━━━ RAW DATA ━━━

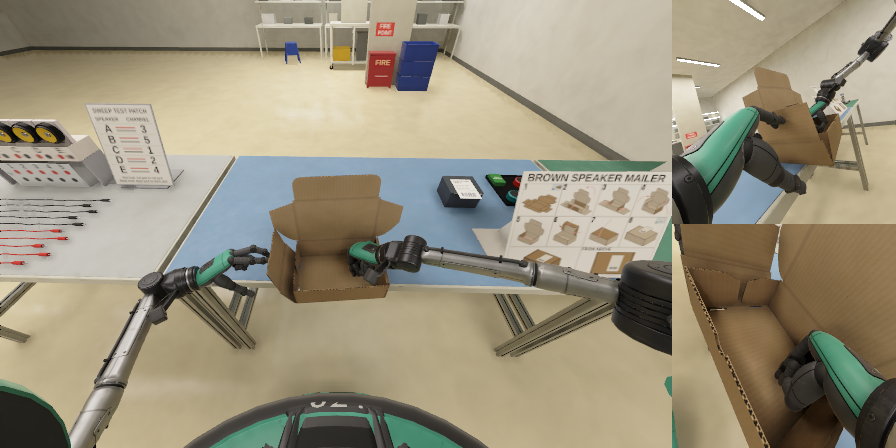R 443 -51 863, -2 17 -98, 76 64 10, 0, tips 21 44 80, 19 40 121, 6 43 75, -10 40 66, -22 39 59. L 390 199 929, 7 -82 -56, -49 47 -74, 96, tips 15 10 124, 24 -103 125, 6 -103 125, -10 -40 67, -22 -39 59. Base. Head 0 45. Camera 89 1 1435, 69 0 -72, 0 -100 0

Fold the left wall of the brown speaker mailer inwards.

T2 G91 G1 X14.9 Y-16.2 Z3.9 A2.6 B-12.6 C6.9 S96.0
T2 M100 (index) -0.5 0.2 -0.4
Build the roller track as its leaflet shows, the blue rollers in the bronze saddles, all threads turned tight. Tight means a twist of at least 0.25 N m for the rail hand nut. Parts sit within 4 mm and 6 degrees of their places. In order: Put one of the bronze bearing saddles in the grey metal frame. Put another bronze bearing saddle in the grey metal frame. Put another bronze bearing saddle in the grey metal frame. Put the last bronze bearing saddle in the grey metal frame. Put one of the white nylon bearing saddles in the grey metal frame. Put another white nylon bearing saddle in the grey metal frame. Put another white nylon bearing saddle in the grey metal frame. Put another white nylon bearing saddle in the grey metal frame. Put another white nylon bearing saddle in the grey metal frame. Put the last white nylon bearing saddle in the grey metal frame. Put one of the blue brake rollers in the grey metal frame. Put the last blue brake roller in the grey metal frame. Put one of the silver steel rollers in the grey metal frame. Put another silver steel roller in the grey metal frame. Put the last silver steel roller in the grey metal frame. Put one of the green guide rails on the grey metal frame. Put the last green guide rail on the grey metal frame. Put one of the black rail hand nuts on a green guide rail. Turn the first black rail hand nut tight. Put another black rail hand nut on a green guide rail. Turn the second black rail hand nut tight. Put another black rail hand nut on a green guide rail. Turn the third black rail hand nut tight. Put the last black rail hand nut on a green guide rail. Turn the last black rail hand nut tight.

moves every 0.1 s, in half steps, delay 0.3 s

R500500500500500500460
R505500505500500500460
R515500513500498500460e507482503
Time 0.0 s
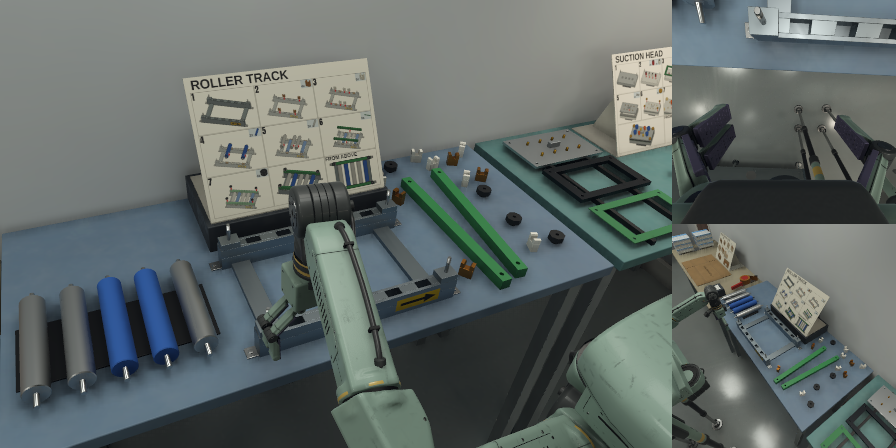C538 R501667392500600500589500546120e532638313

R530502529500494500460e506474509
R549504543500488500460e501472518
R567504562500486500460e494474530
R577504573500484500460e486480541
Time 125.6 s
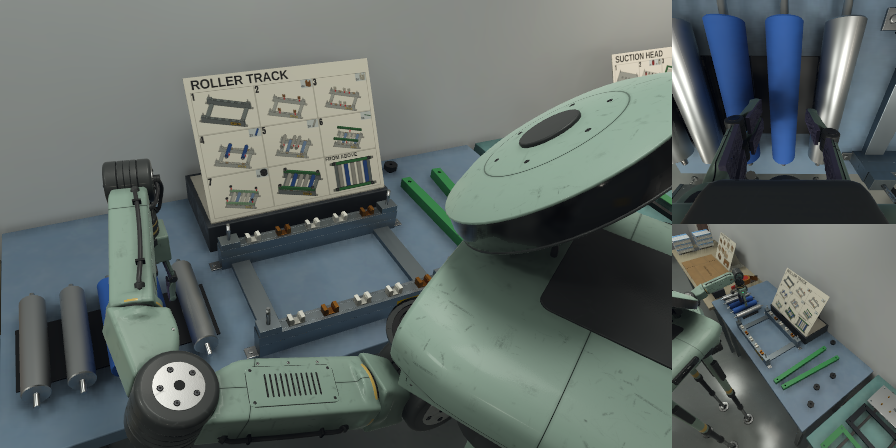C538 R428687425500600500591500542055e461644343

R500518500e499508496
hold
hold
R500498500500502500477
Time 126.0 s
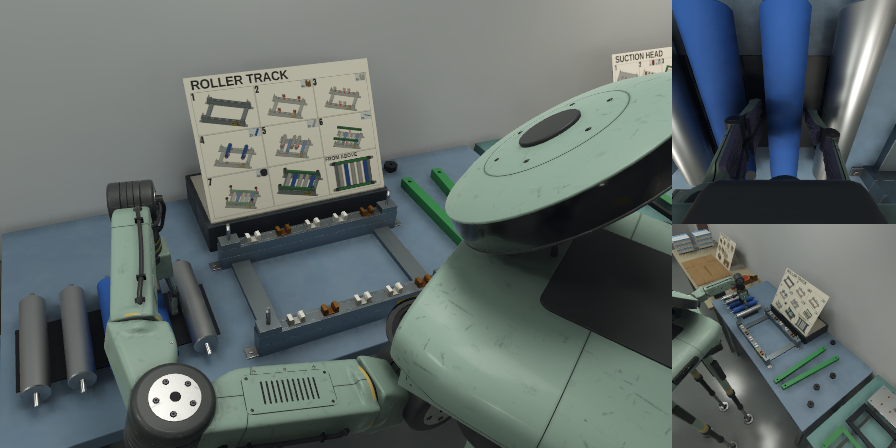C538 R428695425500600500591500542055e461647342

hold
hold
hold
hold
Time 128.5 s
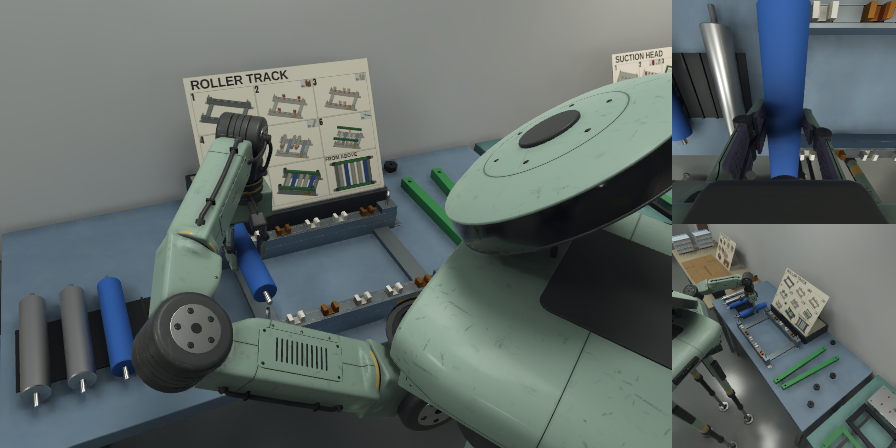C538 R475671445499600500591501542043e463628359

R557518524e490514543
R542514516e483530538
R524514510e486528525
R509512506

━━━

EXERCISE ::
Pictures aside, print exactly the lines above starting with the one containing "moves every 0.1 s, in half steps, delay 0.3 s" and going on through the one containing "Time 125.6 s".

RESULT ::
moves every 0.1 s, in half steps, delay 0.3 s

R500500500500500500460
R505500505500500500460
R515500513500498500460e507482503
Time 0.0 s
C538 R501667392500600500589500546120e532638313

R530502529500494500460e506474509
R549504543500488500460e501472518
R567504562500486500460e494474530
R577504573500484500460e486480541
Time 125.6 s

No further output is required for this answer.